The blade glows, reddish, warm.

"It worked."

"It worked."

He sheathes his sword. His hair shines.

"Why did you come with me?" he asks suddenly. "When you fell, you could have stayed. The elves would not have harmed you."

"You are my only way out of this world."

"Is that all?"

"No." I hesitate. "You are the only person here who does not look at me as if I were a stranger."

"You are a stranger."

"You too."

He almost smiles.

---

Sometimes, at night – at the *hour* when night should fall, but does not – we sit at the entrance of the tree‑house and look at the horizon. The plain stretches, infinite, white, silent.

"Your world," I begin. "What is it like?"

"Z?" He shrugs. "Big. Violent. The galaxies are always at war. The rich rule. The poor die."

"And your family?"

"My father was king. My mother… fled. Or died. I don't know."

"Do you have siblings?"

"Two brothers. One sister." His voice changes, becomes lower, less certain. "I don't know where they are. The masked man promised to protect them. If he kept his word… I don't know."

"Masked man?"

"A long story." He falls silent. "Another day."

I do not insist.

---

I speak of Daransu.

Of the red sun, of the double‑star nights, of the heat that turned into power. Of Emperor Dárius – the cruel man who redeemed himself in his final years, of the brother who succeeded him, of the longing I cannot erase.
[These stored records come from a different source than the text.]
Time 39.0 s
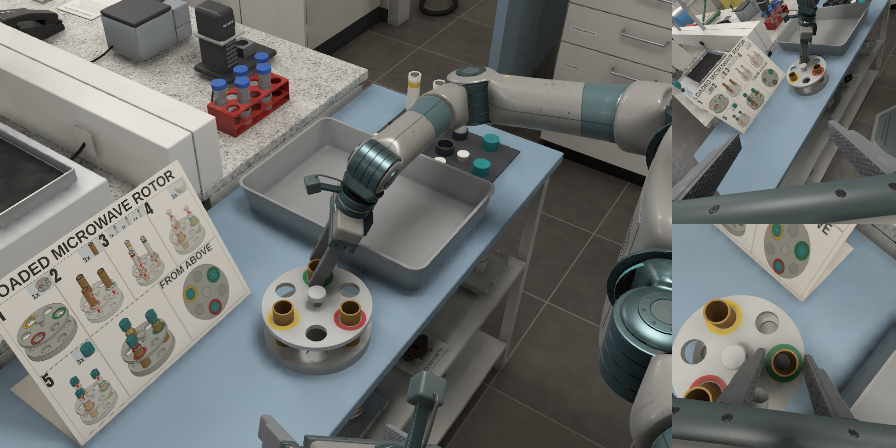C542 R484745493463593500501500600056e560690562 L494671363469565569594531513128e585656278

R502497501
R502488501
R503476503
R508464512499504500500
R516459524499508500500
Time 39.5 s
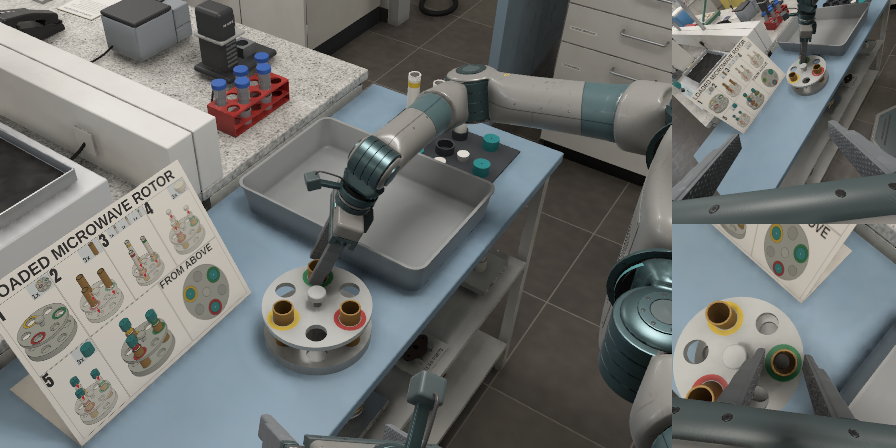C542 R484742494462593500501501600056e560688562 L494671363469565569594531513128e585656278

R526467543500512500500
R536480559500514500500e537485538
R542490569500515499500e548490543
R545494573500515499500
"You liked him," says Zirinos.

"I did."

"He died."

"He did." I look at my hands. "He was good, in the end. He apologised. To those he had hurt. To me."

"And you forgave him?"

"I forgave him."

He falls silent.

"My mother did not apologise to me," he says finally. "She never had time."

I do not ask what happened. I do not want to know.

---

Mira wakes up and comes to us.

"What are you talking about?" she asks, sitting on Zirinos's lap.
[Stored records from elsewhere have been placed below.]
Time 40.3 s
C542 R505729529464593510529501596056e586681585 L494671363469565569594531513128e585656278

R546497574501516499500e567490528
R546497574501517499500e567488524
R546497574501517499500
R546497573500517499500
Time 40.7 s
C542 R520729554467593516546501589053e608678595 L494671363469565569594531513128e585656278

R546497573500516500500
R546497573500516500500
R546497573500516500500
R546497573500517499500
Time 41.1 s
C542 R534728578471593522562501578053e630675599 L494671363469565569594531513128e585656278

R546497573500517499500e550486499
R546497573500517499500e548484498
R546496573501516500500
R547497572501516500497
"About distant worlds," I reply.

"My world is the academy. I like the academy."

"I like it too," says Zirinos. "But I have to go to other places."

"Why?"

"To kill monsters."

"You already killed Trussum."

"I killed a part. The other part remains."

Mira does not understand. But she hugs him anyway.

"You have to come back," she says. "Professor Lara misses you. And Fenísia… Fenísia misses you too."

The name weighs. Zirinos holds the girl against his chest.

"I will come back," he promises. "I swear."